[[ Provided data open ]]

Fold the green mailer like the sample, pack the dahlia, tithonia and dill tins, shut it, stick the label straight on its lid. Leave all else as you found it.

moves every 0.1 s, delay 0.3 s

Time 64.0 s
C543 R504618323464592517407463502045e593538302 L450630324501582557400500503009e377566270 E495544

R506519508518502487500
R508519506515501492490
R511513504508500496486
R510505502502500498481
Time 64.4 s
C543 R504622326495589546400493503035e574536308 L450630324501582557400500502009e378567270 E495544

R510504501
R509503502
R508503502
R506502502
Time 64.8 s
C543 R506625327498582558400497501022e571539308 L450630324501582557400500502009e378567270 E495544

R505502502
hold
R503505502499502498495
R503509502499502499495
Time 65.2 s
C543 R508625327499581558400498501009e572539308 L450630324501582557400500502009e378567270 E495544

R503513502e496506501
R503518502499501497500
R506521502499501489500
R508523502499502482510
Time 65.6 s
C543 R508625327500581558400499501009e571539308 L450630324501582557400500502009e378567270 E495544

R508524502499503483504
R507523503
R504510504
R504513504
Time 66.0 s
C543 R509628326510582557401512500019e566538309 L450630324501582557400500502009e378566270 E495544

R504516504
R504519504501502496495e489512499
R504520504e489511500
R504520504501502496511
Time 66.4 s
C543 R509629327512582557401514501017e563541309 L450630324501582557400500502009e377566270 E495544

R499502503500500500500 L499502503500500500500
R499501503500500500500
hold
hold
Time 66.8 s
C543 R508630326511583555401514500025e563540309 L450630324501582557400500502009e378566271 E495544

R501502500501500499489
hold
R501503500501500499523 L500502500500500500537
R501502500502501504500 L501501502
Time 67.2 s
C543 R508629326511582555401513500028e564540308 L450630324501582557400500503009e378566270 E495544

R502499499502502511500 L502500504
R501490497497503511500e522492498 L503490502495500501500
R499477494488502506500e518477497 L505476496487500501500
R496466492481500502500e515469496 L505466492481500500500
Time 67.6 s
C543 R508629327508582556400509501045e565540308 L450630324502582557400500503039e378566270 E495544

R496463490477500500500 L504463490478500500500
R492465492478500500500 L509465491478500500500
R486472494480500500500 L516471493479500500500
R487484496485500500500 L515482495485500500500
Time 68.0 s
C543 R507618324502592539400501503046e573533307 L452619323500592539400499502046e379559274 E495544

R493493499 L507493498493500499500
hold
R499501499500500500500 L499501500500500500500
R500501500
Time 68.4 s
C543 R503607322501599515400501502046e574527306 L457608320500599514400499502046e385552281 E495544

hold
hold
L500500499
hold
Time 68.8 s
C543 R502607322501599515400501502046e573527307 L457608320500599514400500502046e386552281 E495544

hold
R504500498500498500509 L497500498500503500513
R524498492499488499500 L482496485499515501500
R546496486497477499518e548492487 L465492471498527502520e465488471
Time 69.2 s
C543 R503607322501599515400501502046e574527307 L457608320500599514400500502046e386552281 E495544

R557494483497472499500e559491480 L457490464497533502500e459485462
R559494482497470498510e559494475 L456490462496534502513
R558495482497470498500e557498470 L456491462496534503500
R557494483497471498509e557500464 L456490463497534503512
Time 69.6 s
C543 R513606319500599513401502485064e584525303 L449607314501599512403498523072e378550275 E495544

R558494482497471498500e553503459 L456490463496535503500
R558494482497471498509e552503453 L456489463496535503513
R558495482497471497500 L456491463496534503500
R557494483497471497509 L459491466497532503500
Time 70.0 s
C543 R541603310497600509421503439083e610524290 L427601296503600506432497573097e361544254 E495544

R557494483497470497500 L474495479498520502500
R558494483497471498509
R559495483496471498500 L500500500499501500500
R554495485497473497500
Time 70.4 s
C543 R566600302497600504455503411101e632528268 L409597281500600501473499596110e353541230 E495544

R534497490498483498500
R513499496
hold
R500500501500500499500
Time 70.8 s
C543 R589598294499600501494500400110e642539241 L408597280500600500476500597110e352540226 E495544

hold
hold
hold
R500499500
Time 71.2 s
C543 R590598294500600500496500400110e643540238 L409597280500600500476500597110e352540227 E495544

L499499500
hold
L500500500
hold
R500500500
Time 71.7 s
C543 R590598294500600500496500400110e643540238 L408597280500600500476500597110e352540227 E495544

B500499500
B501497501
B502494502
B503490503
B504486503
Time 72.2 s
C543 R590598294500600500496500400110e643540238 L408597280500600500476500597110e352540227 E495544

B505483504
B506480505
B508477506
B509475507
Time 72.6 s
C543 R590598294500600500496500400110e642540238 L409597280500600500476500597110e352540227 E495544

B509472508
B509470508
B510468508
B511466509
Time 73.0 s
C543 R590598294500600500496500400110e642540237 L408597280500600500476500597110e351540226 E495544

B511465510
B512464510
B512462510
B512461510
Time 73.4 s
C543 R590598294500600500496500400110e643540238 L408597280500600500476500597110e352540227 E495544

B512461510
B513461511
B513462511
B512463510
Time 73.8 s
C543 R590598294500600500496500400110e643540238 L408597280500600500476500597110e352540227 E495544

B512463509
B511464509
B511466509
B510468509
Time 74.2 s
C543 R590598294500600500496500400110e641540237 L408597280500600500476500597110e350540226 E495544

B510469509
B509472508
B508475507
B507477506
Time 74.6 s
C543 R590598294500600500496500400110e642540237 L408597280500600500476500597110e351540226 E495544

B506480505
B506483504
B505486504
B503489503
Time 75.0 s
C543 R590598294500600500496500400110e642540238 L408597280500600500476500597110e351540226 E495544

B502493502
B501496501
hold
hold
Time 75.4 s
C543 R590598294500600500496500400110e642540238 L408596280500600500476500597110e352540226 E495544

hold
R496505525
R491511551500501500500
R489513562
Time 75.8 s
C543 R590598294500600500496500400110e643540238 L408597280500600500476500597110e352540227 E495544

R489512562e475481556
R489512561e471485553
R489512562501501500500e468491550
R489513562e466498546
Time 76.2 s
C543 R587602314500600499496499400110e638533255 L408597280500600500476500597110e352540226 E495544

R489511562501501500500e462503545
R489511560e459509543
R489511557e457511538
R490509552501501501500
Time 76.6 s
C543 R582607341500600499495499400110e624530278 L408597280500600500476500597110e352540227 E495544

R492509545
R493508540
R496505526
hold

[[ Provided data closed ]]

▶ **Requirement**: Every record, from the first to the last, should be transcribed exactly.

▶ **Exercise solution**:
Fold the green mailer like the sample, pack the dahlia, tithonia and dill tins, shut it, stick the label straight on its lid. Leave all else as you found it.

moves every 0.1 s, delay 0.3 s

Time 64.0 s
C543 R504618323464592517407463502045e593538302 L450630324501582557400500503009e377566270 E495544

R506519508518502487500
R508519506515501492490
R511513504508500496486
R510505502502500498481
Time 64.4 s
C543 R504622326495589546400493503035e574536308 L450630324501582557400500502009e378567270 E495544

R510504501
R509503502
R508503502
R506502502
Time 64.8 s
C543 R506625327498582558400497501022e571539308 L450630324501582557400500502009e378567270 E495544

R505502502
hold
R503505502499502498495
R503509502499502499495
Time 65.2 s
C543 R508625327499581558400498501009e572539308 L450630324501582557400500502009e378567270 E495544

R503513502e496506501
R503518502499501497500
R506521502499501489500
R508523502499502482510
Time 65.6 s
C543 R508625327500581558400499501009e571539308 L450630324501582557400500502009e378567270 E495544

R508524502499503483504
R507523503
R504510504
R504513504
Time 66.0 s
C543 R509628326510582557401512500019e566538309 L450630324501582557400500502009e378566270 E495544

R504516504
R504519504501502496495e489512499
R504520504e489511500
R504520504501502496511
Time 66.4 s
C543 R509629327512582557401514501017e563541309 L450630324501582557400500502009e377566270 E495544

R499502503500500500500 L499502503500500500500
R499501503500500500500
hold
hold
Time 66.8 s
C543 R508630326511583555401514500025e563540309 L450630324501582557400500502009e378566271 E495544

R501502500501500499489
hold
R501503500501500499523 L500502500500500500537
R501502500502501504500 L501501502
Time 67.2 s
C543 R508629326511582555401513500028e564540308 L450630324501582557400500503009e378566270 E495544

R502499499502502511500 L502500504
R501490497497503511500e522492498 L503490502495500501500
R499477494488502506500e518477497 L505476496487500501500
R496466492481500502500e515469496 L505466492481500500500
Time 67.6 s
C543 R508629327508582556400509501045e565540308 L450630324502582557400500503039e378566270 E495544

R496463490477500500500 L504463490478500500500
R492465492478500500500 L509465491478500500500
R486472494480500500500 L516471493479500500500
R487484496485500500500 L515482495485500500500
Time 68.0 s
C543 R507618324502592539400501503046e573533307 L452619323500592539400499502046e379559274 E495544

R493493499 L507493498493500499500
hold
R499501499500500500500 L499501500500500500500
R500501500
Time 68.4 s
C543 R503607322501599515400501502046e574527306 L457608320500599514400499502046e385552281 E495544

hold
hold
L500500499
hold
Time 68.8 s
C543 R502607322501599515400501502046e573527307 L457608320500599514400500502046e386552281 E495544

hold
R504500498500498500509 L497500498500503500513
R524498492499488499500 L482496485499515501500
R546496486497477499518e548492487 L465492471498527502520e465488471
Time 69.2 s
C543 R503607322501599515400501502046e574527307 L457608320500599514400500502046e386552281 E495544

R557494483497472499500e559491480 L457490464497533502500e459485462
R559494482497470498510e559494475 L456490462496534502513
R558495482497470498500e557498470 L456491462496534503500
R557494483497471498509e557500464 L456490463497534503512
Time 69.6 s
C543 R513606319500599513401502485064e584525303 L449607314501599512403498523072e378550275 E495544

R558494482497471498500e553503459 L456490463496535503500
R558494482497471498509e552503453 L456489463496535503513
R558495482497471497500 L456491463496534503500
R557494483497471497509 L459491466497532503500
Time 70.0 s
C543 R541603310497600509421503439083e610524290 L427601296503600506432497573097e361544254 E495544

R557494483497470497500 L474495479498520502500
R558494483497471498509
R559495483496471498500 L500500500499501500500
R554495485497473497500
Time 70.4 s
C543 R566600302497600504455503411101e632528268 L409597281500600501473499596110e353541230 E495544

R534497490498483498500
R513499496
hold
R500500501500500499500
Time 70.8 s
C543 R589598294499600501494500400110e642539241 L408597280500600500476500597110e352540226 E495544

hold
hold
hold
R500499500
Time 71.2 s
C543 R590598294500600500496500400110e643540238 L409597280500600500476500597110e352540227 E495544

L499499500
hold
L500500500
hold
R500500500
Time 71.7 s
C543 R590598294500600500496500400110e643540238 L408597280500600500476500597110e352540227 E495544

B500499500
B501497501
B502494502
B503490503
B504486503
Time 72.2 s
C543 R590598294500600500496500400110e643540238 L408597280500600500476500597110e352540227 E495544

B505483504
B506480505
B508477506
B509475507
Time 72.6 s
C543 R590598294500600500496500400110e642540238 L409597280500600500476500597110e352540227 E495544

B509472508
B509470508
B510468508
B511466509
Time 73.0 s
C543 R590598294500600500496500400110e642540237 L408597280500600500476500597110e351540226 E495544

B511465510
B512464510
B512462510
B512461510
Time 73.4 s
C543 R590598294500600500496500400110e643540238 L408597280500600500476500597110e352540227 E495544

B512461510
B513461511
B513462511
B512463510
Time 73.8 s
C543 R590598294500600500496500400110e643540238 L408597280500600500476500597110e352540227 E495544

B512463509
B511464509
B511466509
B510468509
Time 74.2 s
C543 R590598294500600500496500400110e641540237 L408597280500600500476500597110e350540226 E495544

B510469509
B509472508
B508475507
B507477506
Time 74.6 s
C543 R590598294500600500496500400110e642540237 L408597280500600500476500597110e351540226 E495544

B506480505
B506483504
B505486504
B503489503
Time 75.0 s
C543 R590598294500600500496500400110e642540238 L408597280500600500476500597110e351540226 E495544

B502493502
B501496501
hold
hold
Time 75.4 s
C543 R590598294500600500496500400110e642540238 L408596280500600500476500597110e352540226 E495544

hold
R496505525
R491511551500501500500
R489513562
Time 75.8 s
C543 R590598294500600500496500400110e643540238 L408597280500600500476500597110e352540227 E495544

R489512562e475481556
R489512561e471485553
R489512562501501500500e468491550
R489513562e466498546
Time 76.2 s
C543 R587602314500600499496499400110e638533255 L408597280500600500476500597110e352540226 E495544

R489511562501501500500e462503545
R489511560e459509543
R489511557e457511538
R490509552501501501500
Time 76.6 s
C543 R582607341500600499495499400110e624530278 L408597280500600500476500597110e352540227 E495544

R492509545
R493508540
R496505526
hold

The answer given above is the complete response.